The Arts Council of Northern Ireland has welcomed an additional £15.5 million from the Department of Culture, Arts and Leisure towards supporting arts facilities in the capital but warned of inadequate resources to meet operational costs across the province.
ACNI chairperson Rosemary Kelly said that improved arts facilities were essential to the social and economic regeneration of Belfast and that this was highlighted in the city’s failure to progress in its bid to be European Capital of Culture in 2008.
However, she stressed that the concurrent reduction in the arts council’s own annual grant-in-aid allocation from central government, announced in the latest budget, meant that finding the resources to meet the operational costs of these facilities would require further consideration.

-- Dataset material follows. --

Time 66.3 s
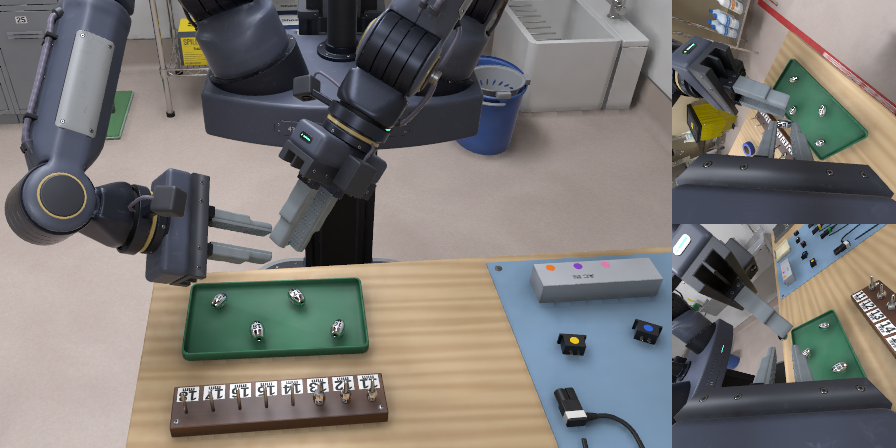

Kelly said: “There is already a concerning disparity in terms of spending per head of population on the arts in Northern Ireland and the rest of the UK, and the gulf is widening. This is a sad state of affairs, because it is not just our arts that will suffer but our whole society will lose out.
“The arts council will do everything within its power to safeguard its clients against the full impact of these economy savings and, at least in the short term, we are fortunate to have our Lottery resource to draw upon.”
Despite the strong opposition of the arts community to the reduction of arts spending proposed in the draft budget for Northern Ireland, Treasury support for arts bodies will fall by £1.5 million during the financial period 2005 to 2008. From April 2005 the arts council’s budget allocation from central government, already squeezed at £11,052,000 will be reduced to £10,780,000.
A recent study of the creative economy in Northern Ireland shows that the sector supports 29,000 jobs in Northern Ireland and contributes an annual turnover of £900 million to the economy. Research carried out by by ACNI showed that every £1 of arts council subsidy for the Ulster Orchestra generates a direct and indirect spend of £2.41, and for the Grand Opera House £5.23.
In a letter to Ian Pearson, the minister responsible for the Department of Finance and Personnel for Northern Ireland, Kelly said: “Any reduction to our resources will profoundly impinge upon our ability to deliver an adequate level of support for our arts practitioners. In the short and long term, even a moderate reduction of Treasury funds will affect front line services.
“It will threaten the survival of many small, yet significant, arts organisations that have been operating on tight margins. It will impact upon the quality and quantity of locally produced writing, theatre, dance, music and visual arts. It will impede the development of under resourced areas of the arts, such as dance.”